It is somewhat remarkable that, though as many as twenty-eight used glasses, thirty-five, including many who used glasses, are reported to have been in the enjoyment of good sight. The occurrence of presbyopia does not seem to be associated with, or to be a prelude to, inconvenience or impairment of sight beyond that which may be corrected by glasses. These had been used by some for forty or fifty years; and in three it appears that the defect was spontaneously rectified, and that as they grew older they became able to dispense with glasses.

That the majority of centenarians are content, as we find them to be, with three meals in the day, and are moderate or small eaters, partaking of little animal food and little alcohol, is in harmony with the lowered activity of the muscular and other organs, and the consequent lowered demand upon the nutritive processes and the nutritive supply. That nevertheless the rate of the pulse, averaging 70, and that of the respiration, averaging 23, is maintained, may be accounted for by the diminished elasticity of the circulatory and respiratory apparatus. The arteries become less capable of accelerating the bloodstream, and the vital capacity of the chest is much reduced, as shown by the slight difference in the chest-girth between the state of inspiration and that of expiration.

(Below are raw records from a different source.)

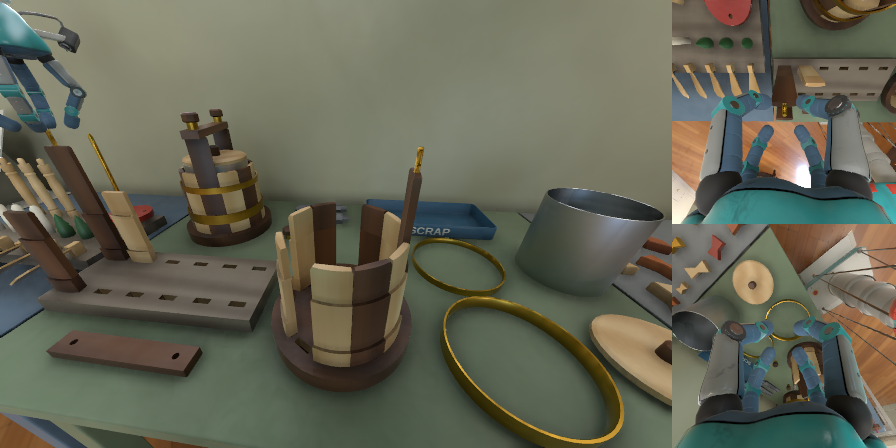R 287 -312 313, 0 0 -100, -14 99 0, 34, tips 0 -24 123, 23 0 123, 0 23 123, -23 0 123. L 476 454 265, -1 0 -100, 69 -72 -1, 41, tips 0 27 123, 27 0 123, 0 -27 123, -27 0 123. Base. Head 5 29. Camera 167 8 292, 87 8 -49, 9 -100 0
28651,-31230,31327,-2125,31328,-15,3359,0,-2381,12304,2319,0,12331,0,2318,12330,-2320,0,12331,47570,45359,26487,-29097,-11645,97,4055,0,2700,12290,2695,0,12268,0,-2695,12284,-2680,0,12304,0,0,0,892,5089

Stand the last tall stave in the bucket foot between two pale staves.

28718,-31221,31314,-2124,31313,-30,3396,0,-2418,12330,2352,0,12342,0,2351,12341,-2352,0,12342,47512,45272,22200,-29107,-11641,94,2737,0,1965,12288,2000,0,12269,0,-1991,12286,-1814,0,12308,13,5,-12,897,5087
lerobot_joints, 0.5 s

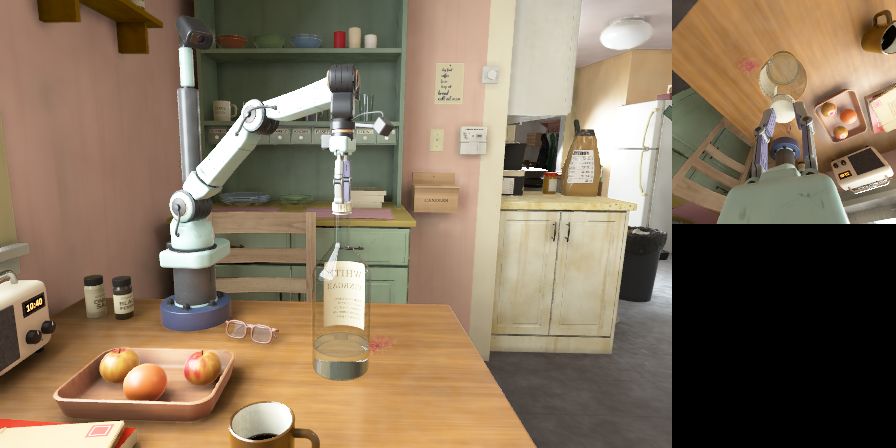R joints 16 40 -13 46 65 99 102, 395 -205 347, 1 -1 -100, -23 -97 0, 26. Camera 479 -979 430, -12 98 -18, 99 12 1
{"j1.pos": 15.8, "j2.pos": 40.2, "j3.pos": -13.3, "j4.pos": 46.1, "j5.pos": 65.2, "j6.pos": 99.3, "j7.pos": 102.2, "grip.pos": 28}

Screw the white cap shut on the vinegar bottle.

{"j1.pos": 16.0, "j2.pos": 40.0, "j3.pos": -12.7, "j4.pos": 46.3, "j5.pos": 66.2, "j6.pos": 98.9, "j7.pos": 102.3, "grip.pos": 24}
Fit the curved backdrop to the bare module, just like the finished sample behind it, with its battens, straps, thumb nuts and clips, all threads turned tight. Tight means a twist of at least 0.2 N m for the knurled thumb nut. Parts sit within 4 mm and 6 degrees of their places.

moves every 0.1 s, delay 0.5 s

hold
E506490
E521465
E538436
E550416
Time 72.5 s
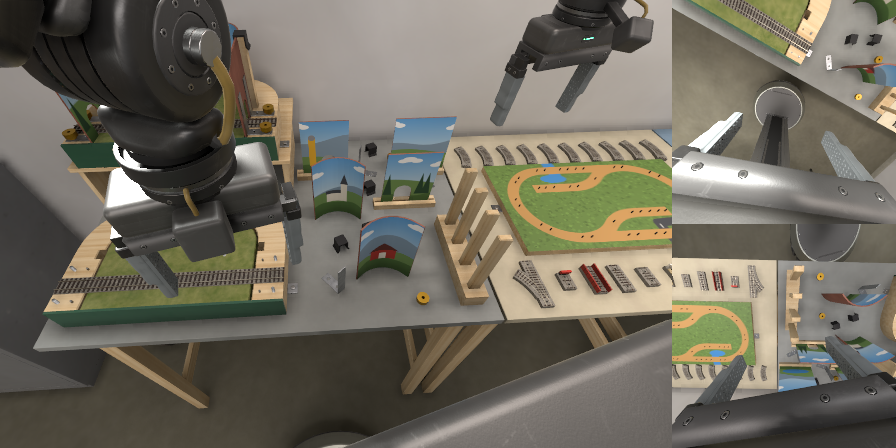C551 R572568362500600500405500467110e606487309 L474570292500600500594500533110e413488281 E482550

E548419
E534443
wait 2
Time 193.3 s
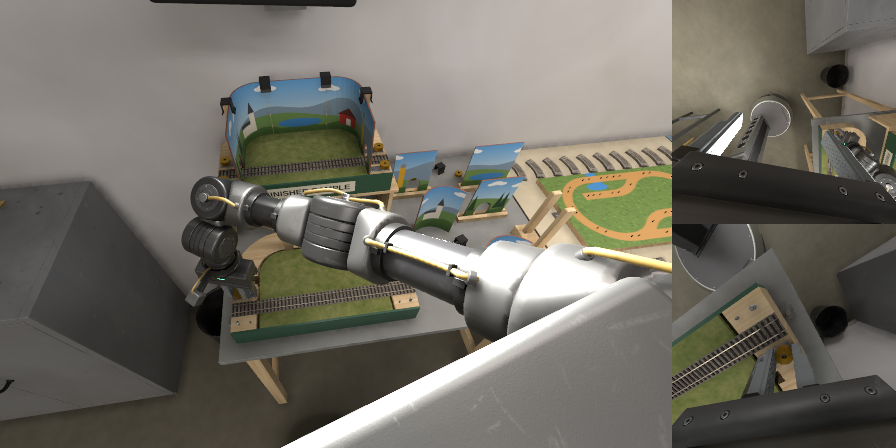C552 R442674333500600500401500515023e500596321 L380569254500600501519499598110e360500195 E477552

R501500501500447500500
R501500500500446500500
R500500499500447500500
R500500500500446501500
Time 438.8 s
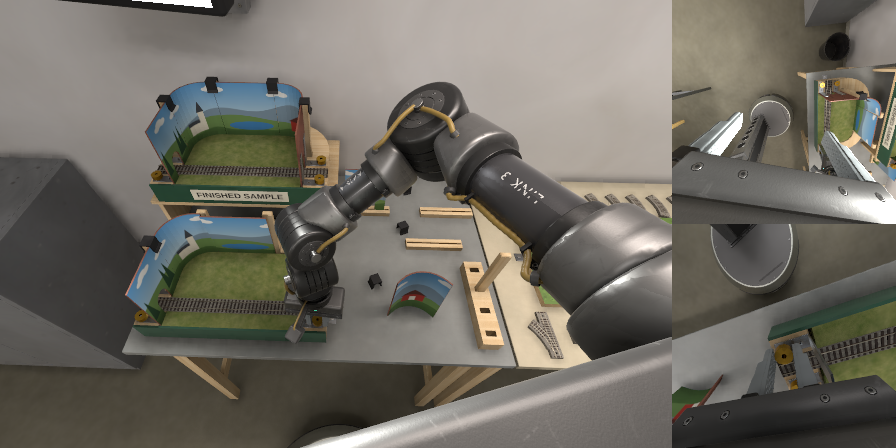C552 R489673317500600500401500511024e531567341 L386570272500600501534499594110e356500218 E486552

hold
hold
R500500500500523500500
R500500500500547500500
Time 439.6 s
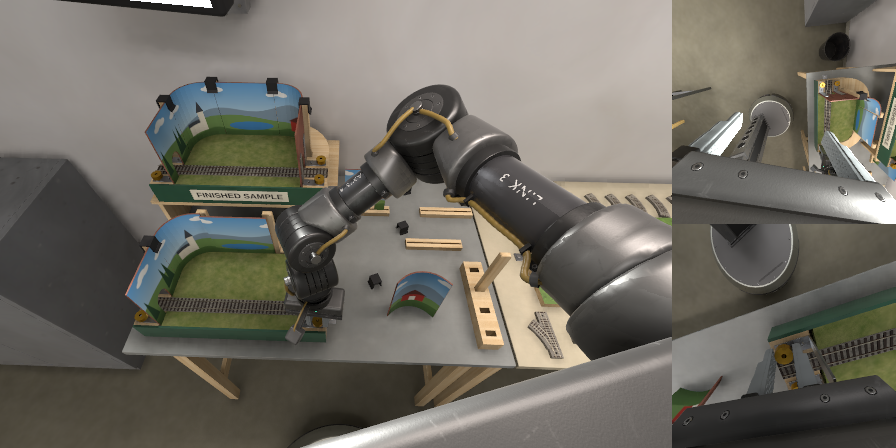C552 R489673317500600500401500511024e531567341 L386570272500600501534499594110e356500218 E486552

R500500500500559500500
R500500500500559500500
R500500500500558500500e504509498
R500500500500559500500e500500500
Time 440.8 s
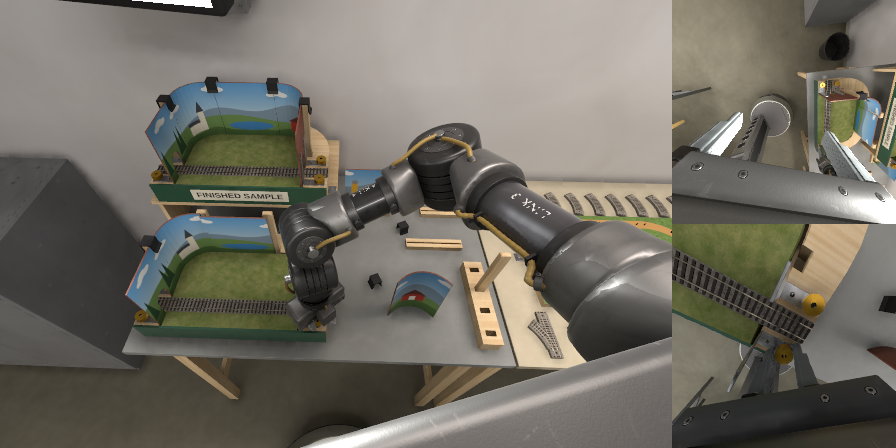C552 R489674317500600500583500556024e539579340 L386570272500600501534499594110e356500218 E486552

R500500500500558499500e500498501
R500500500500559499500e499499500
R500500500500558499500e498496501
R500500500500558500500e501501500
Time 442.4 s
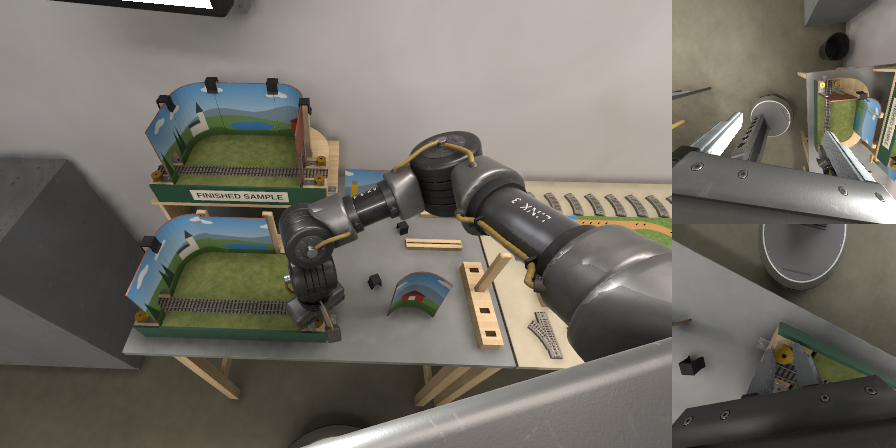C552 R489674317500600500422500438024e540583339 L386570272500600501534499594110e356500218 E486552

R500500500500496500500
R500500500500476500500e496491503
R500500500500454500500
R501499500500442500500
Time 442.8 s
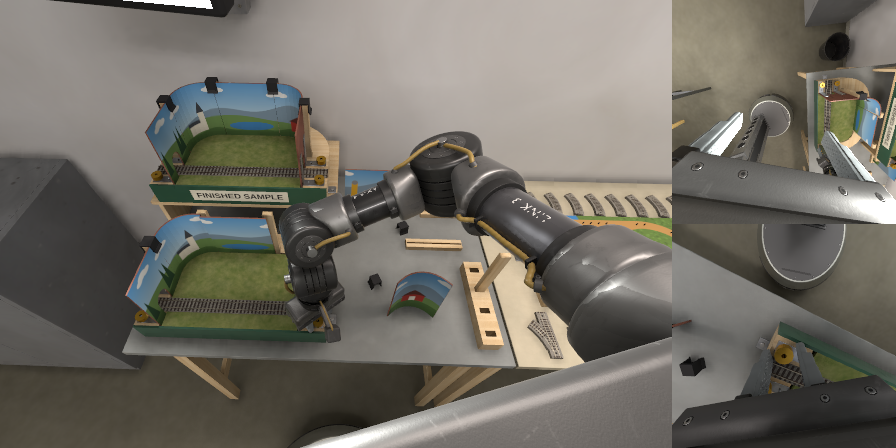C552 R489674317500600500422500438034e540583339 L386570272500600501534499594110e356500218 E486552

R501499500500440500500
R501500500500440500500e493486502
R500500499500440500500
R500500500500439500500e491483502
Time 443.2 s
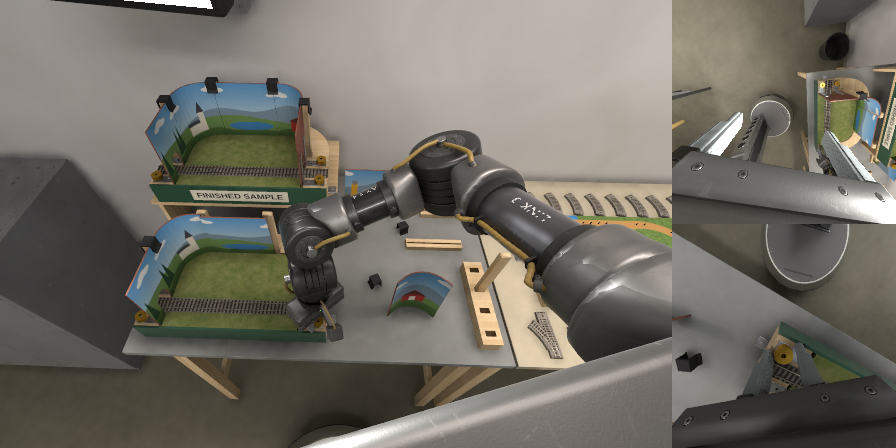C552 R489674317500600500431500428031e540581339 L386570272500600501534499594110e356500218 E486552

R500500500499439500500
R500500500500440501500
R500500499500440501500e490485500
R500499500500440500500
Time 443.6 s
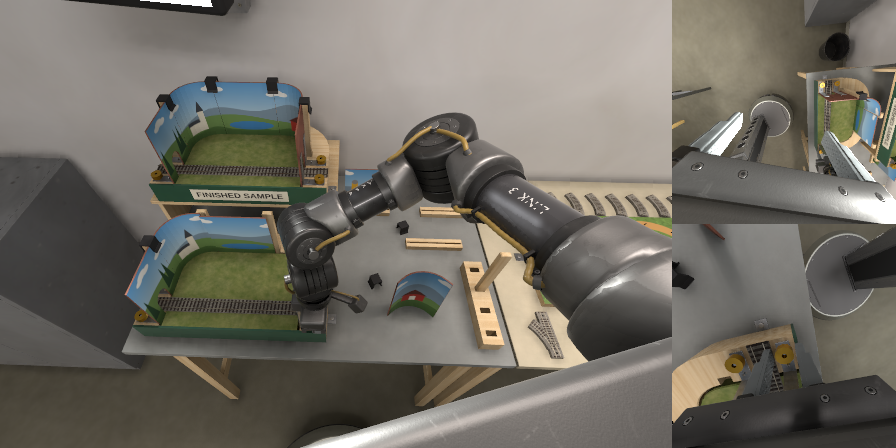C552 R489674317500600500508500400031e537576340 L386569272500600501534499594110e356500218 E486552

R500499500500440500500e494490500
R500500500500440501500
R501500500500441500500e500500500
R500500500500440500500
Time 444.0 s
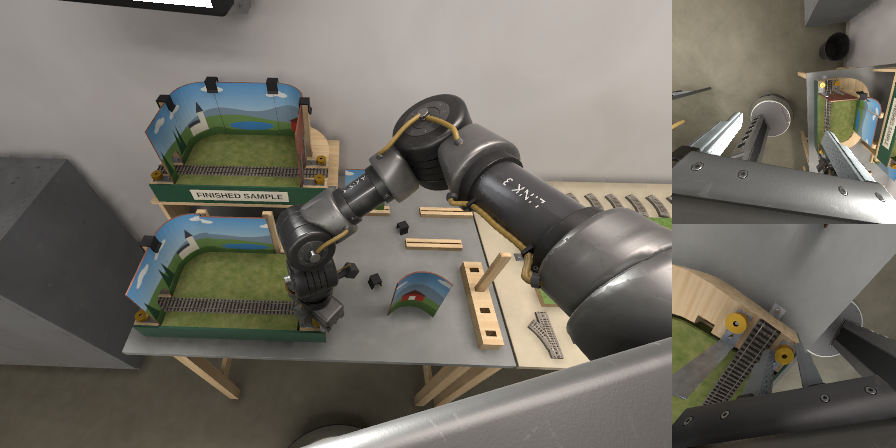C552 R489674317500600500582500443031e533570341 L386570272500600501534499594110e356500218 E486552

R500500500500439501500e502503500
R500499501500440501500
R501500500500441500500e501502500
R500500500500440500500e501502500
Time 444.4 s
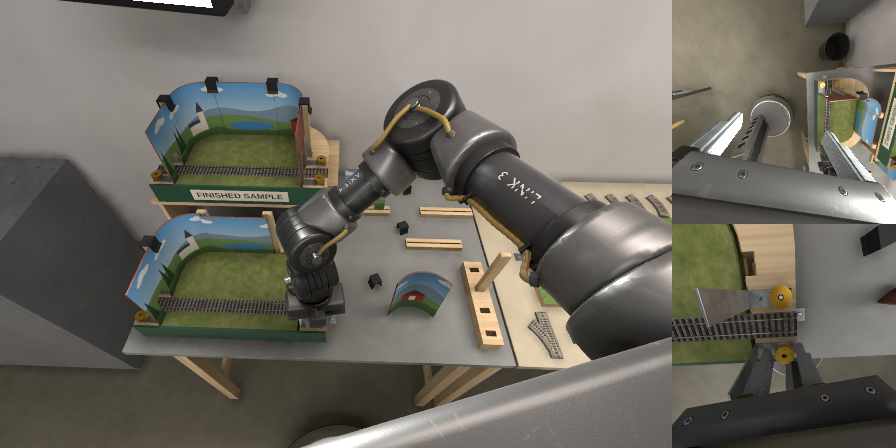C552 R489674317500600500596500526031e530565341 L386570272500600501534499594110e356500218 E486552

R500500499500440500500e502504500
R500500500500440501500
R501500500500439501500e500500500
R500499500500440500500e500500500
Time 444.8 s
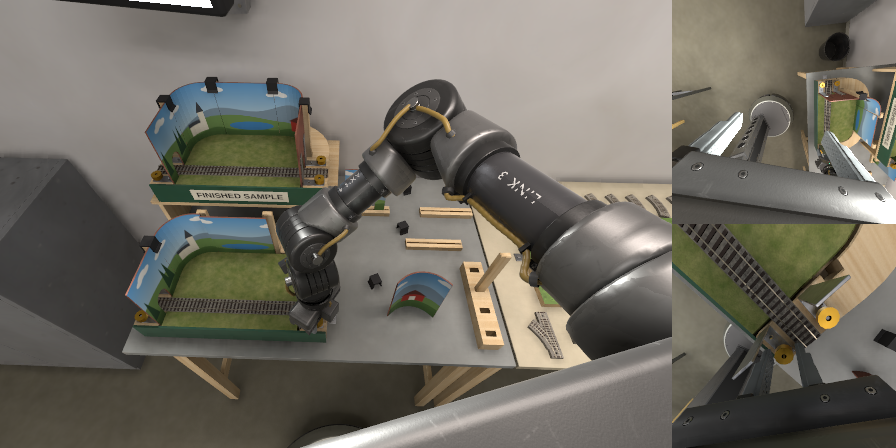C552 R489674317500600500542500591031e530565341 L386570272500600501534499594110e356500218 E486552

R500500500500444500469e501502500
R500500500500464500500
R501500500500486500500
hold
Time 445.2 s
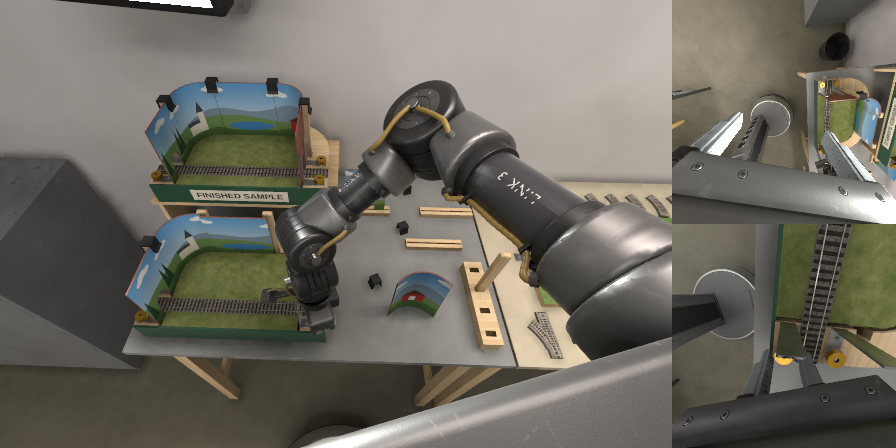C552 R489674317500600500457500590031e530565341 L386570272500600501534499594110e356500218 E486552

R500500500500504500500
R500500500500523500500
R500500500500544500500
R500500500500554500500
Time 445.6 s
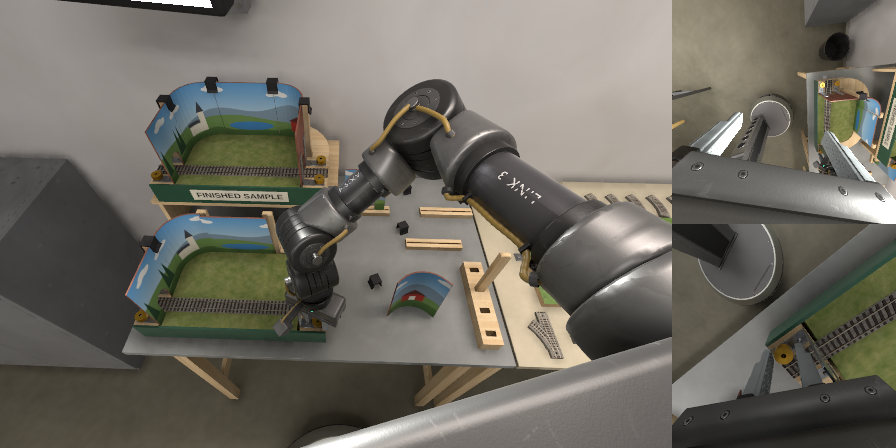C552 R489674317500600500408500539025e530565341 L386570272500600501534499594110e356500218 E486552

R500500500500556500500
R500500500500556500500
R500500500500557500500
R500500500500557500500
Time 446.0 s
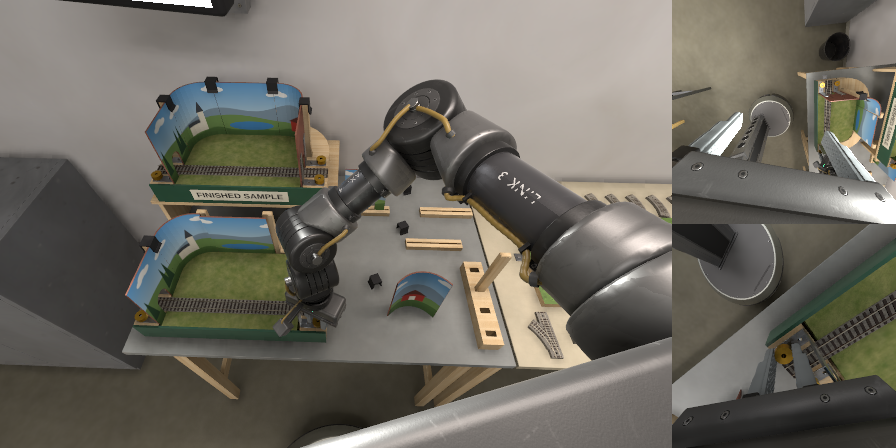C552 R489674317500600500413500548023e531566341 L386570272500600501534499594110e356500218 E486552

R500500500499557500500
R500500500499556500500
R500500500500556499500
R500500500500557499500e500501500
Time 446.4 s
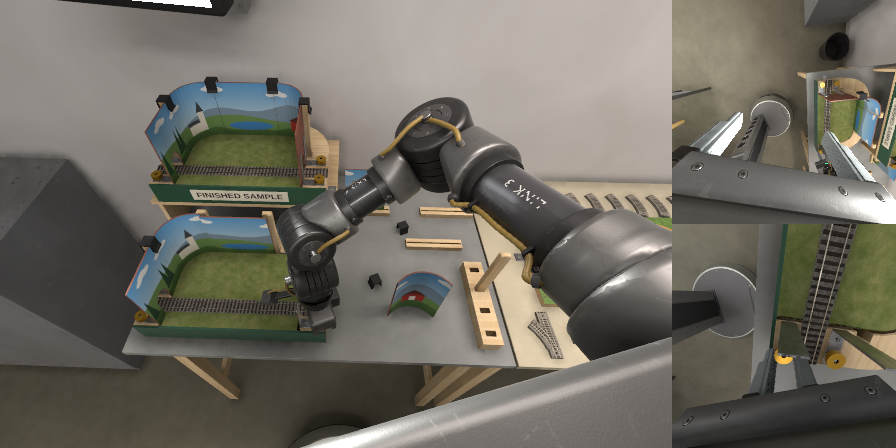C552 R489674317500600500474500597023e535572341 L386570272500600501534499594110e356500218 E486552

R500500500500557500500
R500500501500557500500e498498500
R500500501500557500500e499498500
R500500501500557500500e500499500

The sleep-duration, averaging nearly nine hours, indicates also a slowness, a feebleness, of the restorative processes. Repair is tardily and with difficulty striving to keep pace with wear. We know that it is one element in the developmental law of growth and decay, that it should not quite do so in the aged frame. Up to adolescence repair has the mastery, and the body gains in weight and strength; in middle age, repair is about equal to wear; but in later life its gradual failure, attended with diminishing weight and strength, conducts the body slowly along its normal course to dissolution. Long, good sleep, does something to put a drag on the downward course, and is a great sustainer of the aged frame. Much difference in sleep-duration is noted in the tables. In some, sleep is said to have been short and indifferent, or bad, perhaps owing to peculiar disturbing causes; but in 33 out of 44 it is said to have been good.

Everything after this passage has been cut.